We had one or two exceptionally warm days in February, but don’t get caught out, there are certainly more frosts and cold weather in store.
- Top dress your containers. Simply remove the top 5cm (2”) of compost in the container and replace it with fresh compost, such as soil based John Innes No 3, or ericaceous compost for acid loving plants. Check the drainage holes are clear and working, as roots soon die if they sit in water.
- Lawns can be mown if they look in need of it, but just a high cut on a dry day, to nip off the ends.

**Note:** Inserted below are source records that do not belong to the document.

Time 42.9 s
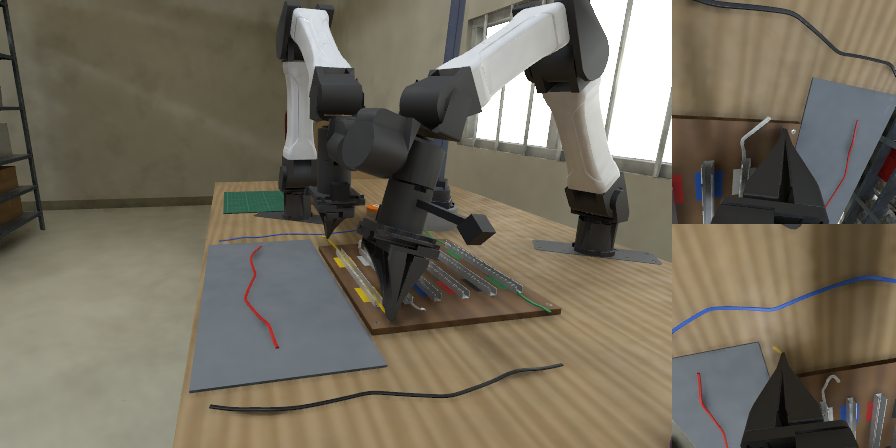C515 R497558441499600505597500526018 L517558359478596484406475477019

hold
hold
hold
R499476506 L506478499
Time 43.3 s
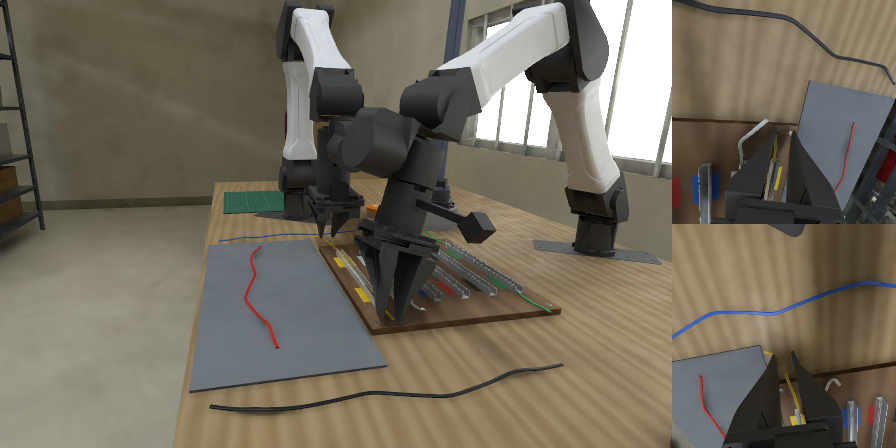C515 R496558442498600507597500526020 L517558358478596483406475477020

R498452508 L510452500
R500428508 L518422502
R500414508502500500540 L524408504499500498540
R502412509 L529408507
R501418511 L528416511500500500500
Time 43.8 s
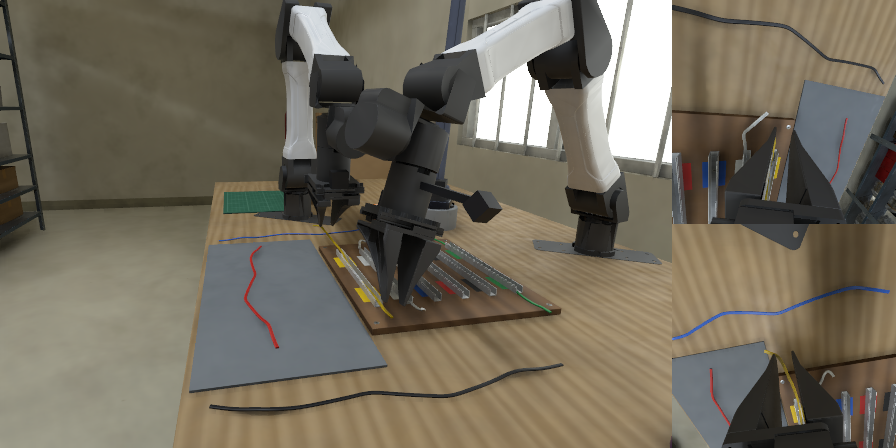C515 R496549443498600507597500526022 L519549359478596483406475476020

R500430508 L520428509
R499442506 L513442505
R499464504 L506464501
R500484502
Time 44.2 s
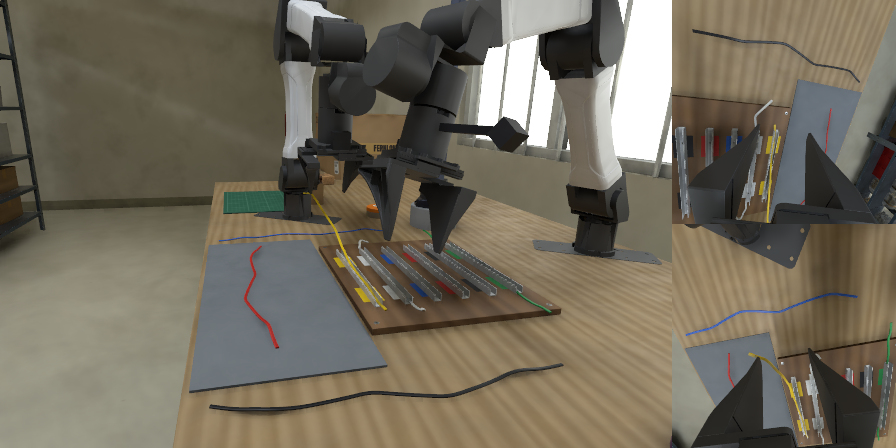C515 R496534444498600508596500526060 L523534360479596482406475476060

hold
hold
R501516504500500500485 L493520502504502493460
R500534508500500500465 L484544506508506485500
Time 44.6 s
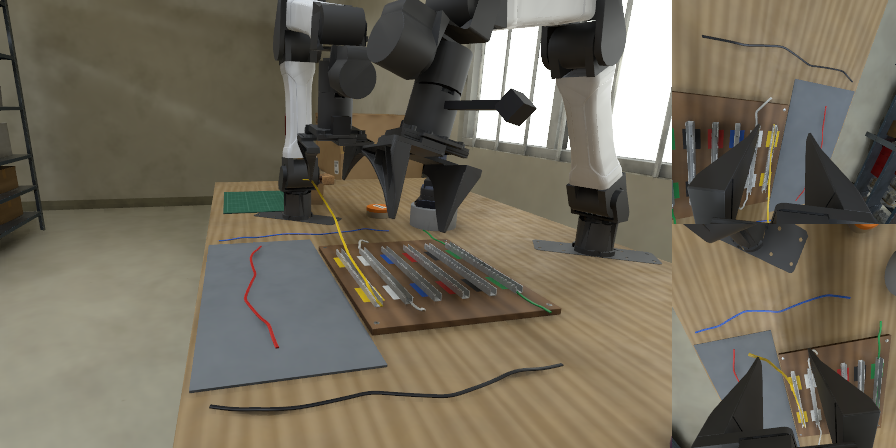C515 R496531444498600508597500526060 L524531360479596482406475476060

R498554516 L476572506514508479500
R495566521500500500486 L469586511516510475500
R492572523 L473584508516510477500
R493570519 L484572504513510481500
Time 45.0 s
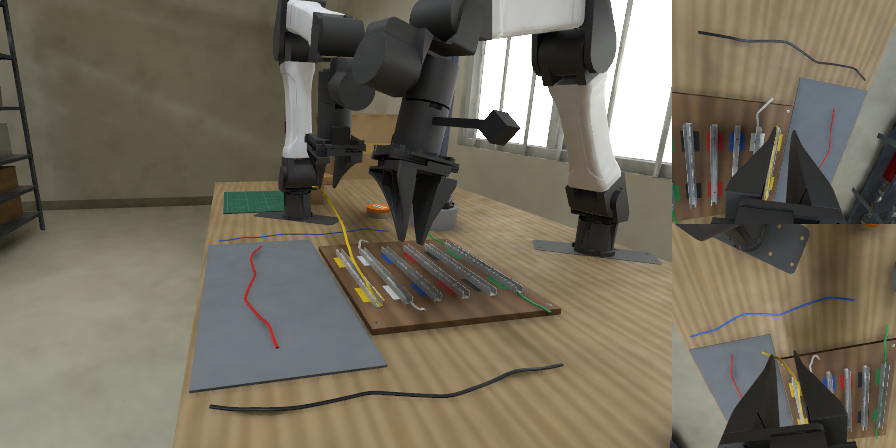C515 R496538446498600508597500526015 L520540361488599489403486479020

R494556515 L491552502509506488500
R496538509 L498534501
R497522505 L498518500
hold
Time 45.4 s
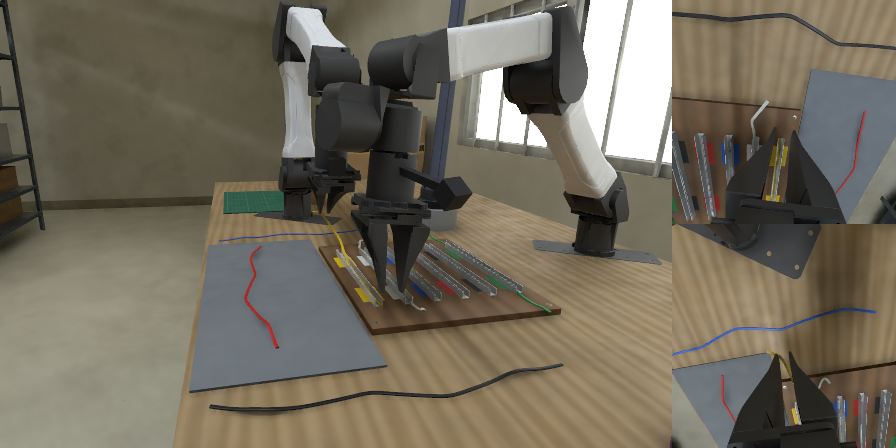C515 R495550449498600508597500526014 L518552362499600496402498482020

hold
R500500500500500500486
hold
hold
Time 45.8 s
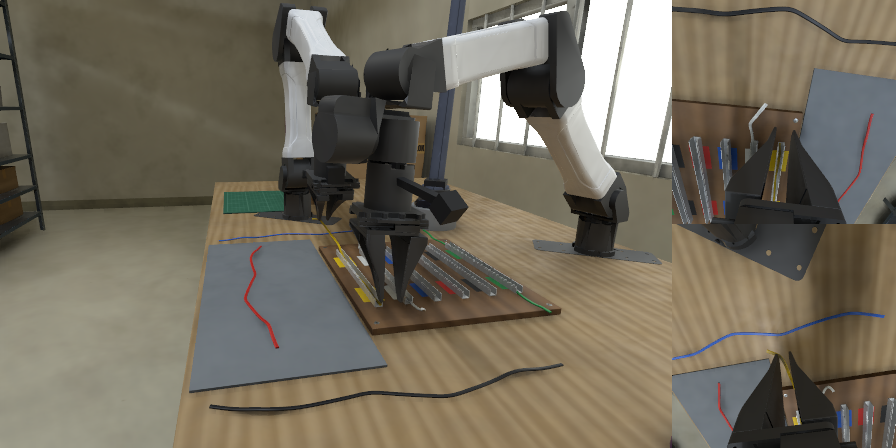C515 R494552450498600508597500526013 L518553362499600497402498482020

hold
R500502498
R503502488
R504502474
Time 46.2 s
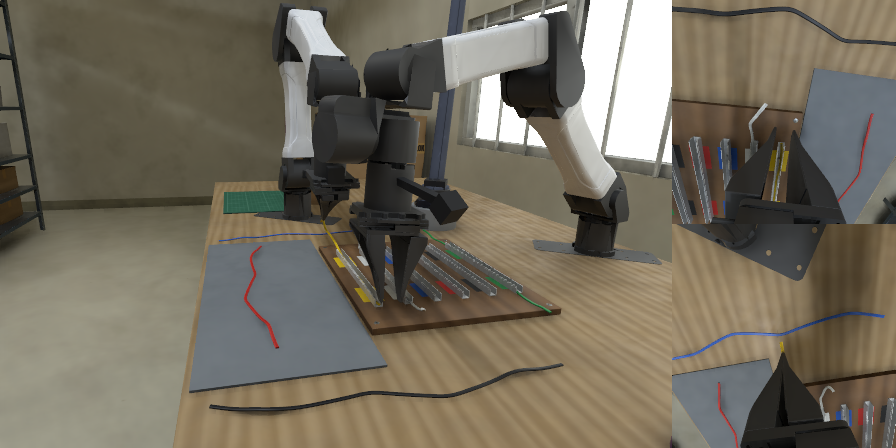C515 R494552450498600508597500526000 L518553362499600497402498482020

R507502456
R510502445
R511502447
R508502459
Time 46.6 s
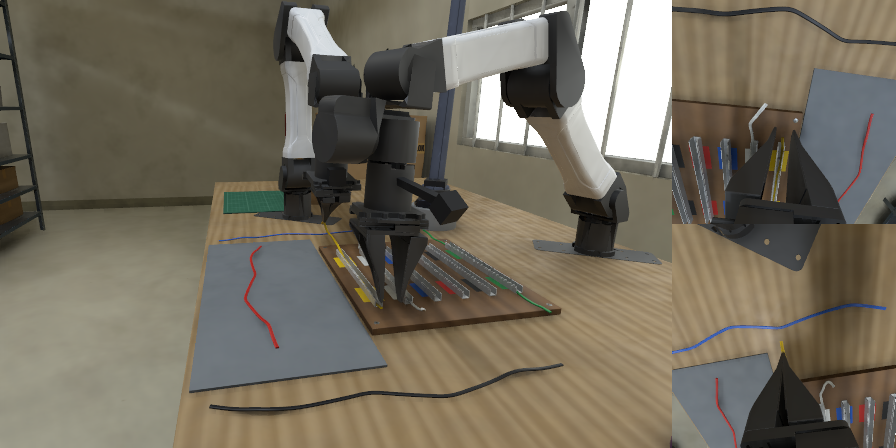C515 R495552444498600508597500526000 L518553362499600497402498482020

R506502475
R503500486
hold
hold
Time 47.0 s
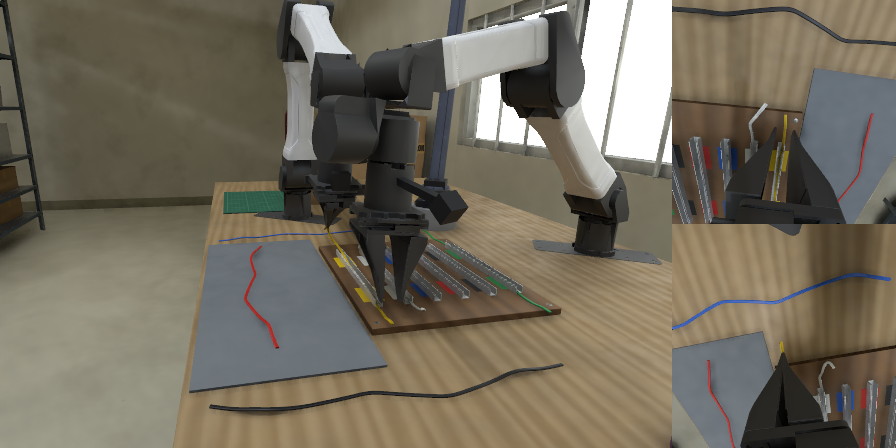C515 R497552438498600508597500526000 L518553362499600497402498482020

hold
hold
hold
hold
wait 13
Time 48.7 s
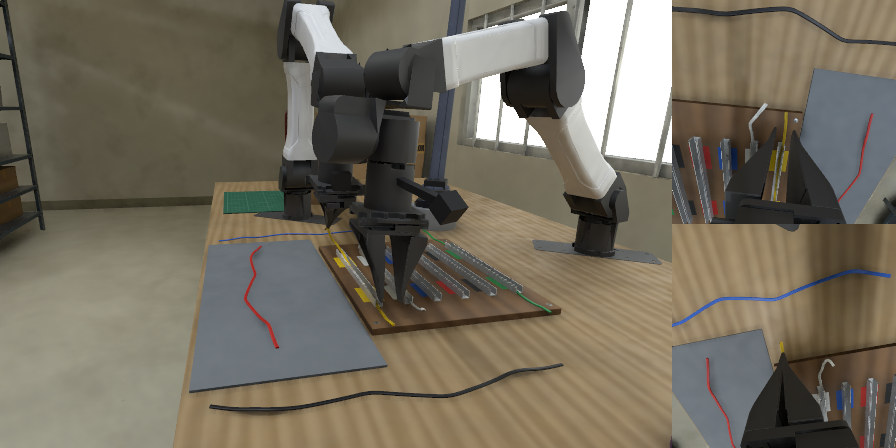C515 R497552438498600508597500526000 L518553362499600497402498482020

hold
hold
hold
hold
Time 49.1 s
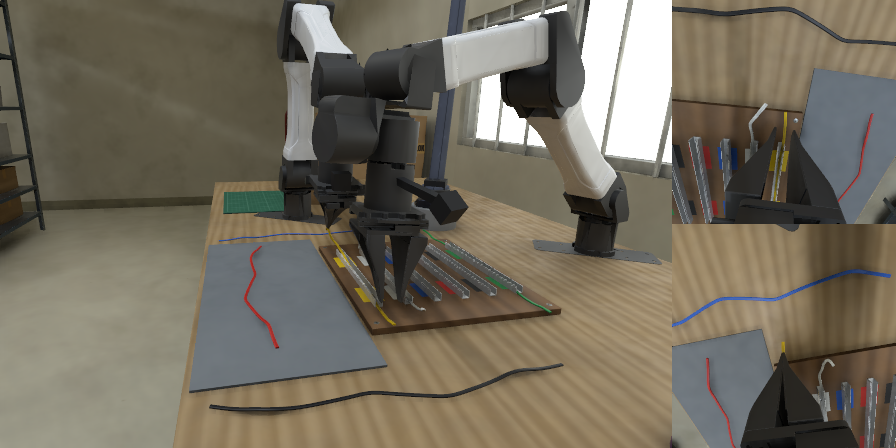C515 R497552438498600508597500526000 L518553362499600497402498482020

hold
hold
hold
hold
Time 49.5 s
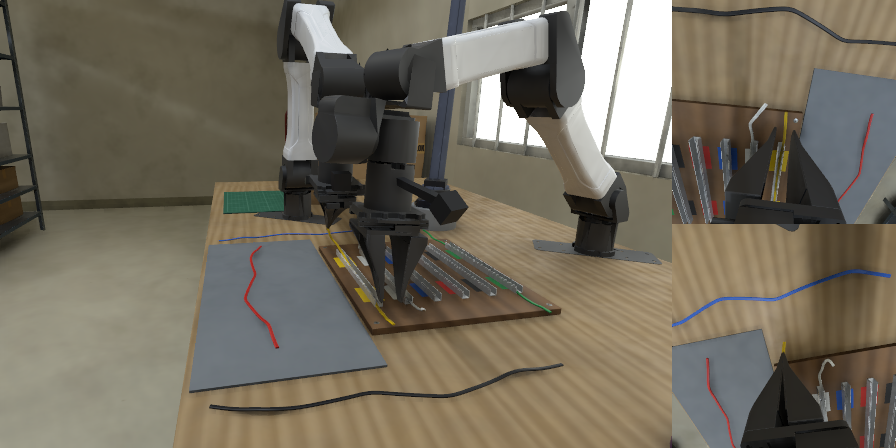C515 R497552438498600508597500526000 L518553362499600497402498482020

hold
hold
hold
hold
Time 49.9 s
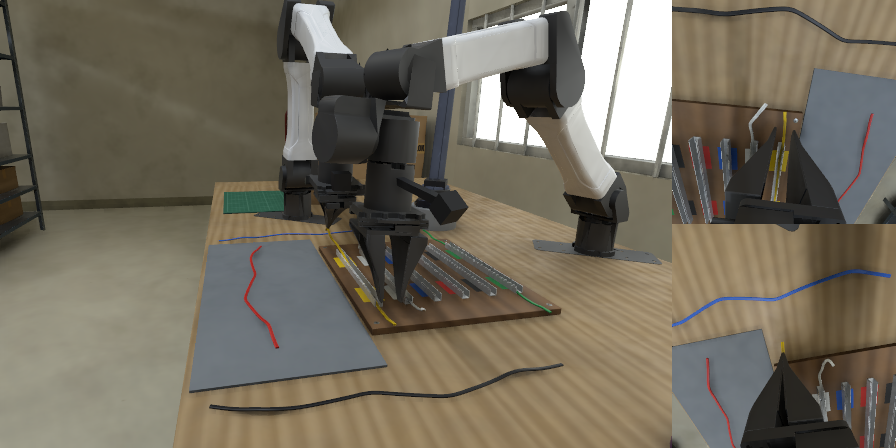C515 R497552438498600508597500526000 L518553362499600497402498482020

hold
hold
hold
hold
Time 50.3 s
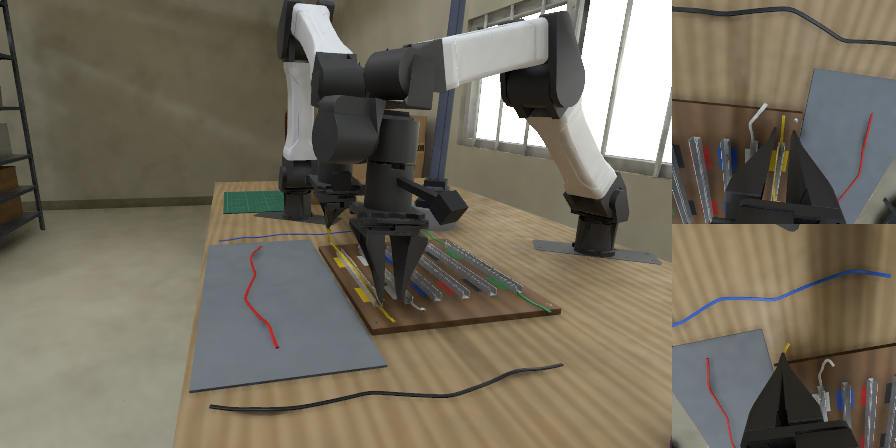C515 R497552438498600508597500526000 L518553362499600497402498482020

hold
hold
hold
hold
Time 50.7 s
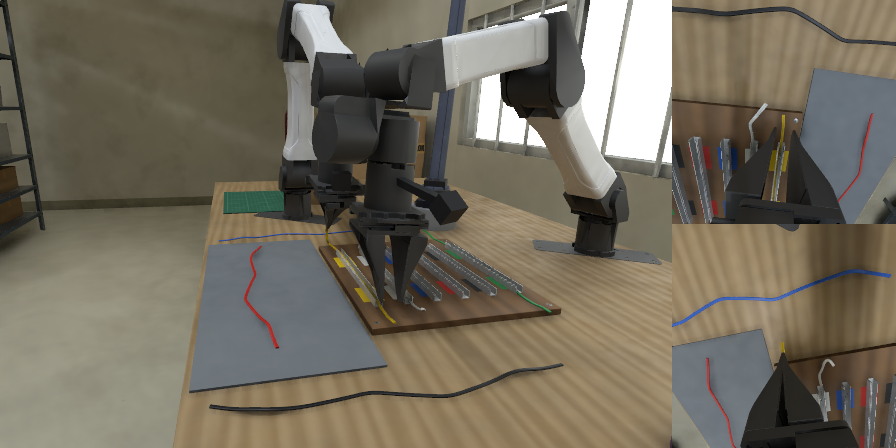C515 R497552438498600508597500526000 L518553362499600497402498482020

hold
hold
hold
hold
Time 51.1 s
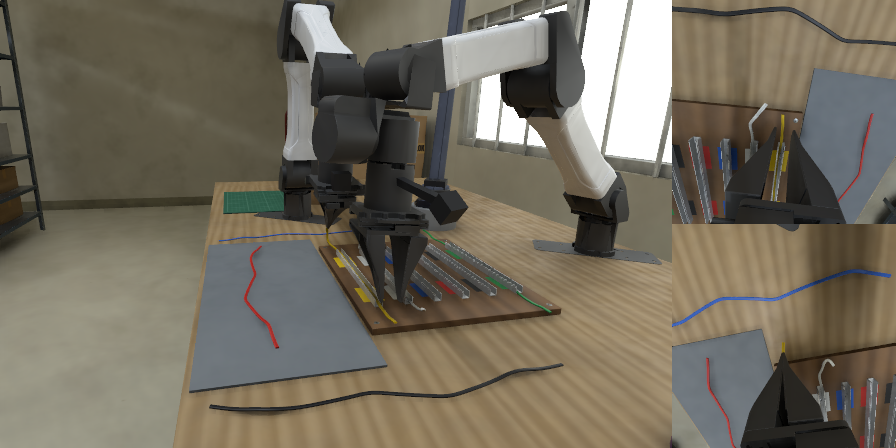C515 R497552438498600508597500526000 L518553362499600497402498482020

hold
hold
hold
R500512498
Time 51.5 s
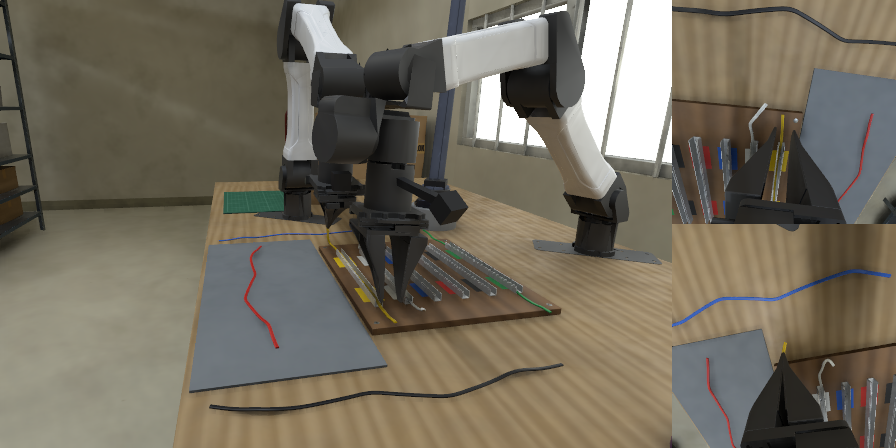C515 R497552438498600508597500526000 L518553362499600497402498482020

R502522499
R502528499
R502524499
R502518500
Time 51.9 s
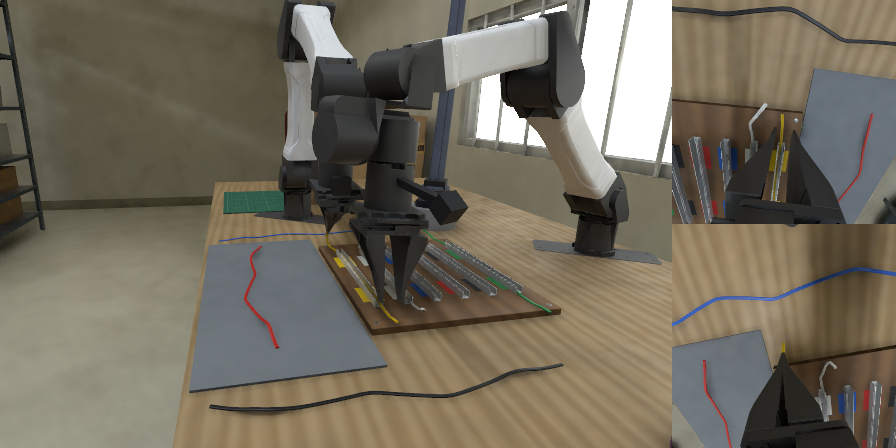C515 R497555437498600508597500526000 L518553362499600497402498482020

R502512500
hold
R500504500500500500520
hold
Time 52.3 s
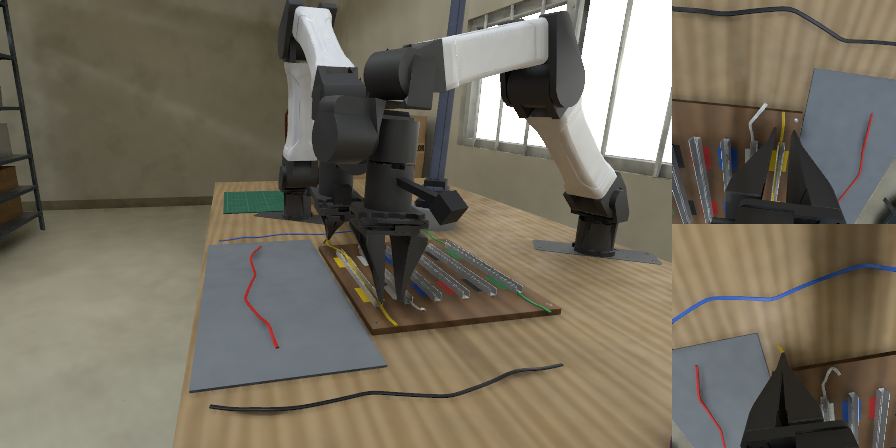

- If your narcissus and daffodils didn’t flower well last year, give them an early spring feed of Growmore and water in if the soil is dry. Always dead-head after flowering and never fold and tie the old leaves.
- Hoe the weeds, where there’s space to do so without damaging awakening plants – you’ll get a head start on them and a sharp hoe makes the world of difference! You can also hoe gravel drives; do it gently and carefully so as not to goudge the surface and if done regularly, it greatly reduces the need for weed killers.
- Lift and divide overgrown clumps of perennials.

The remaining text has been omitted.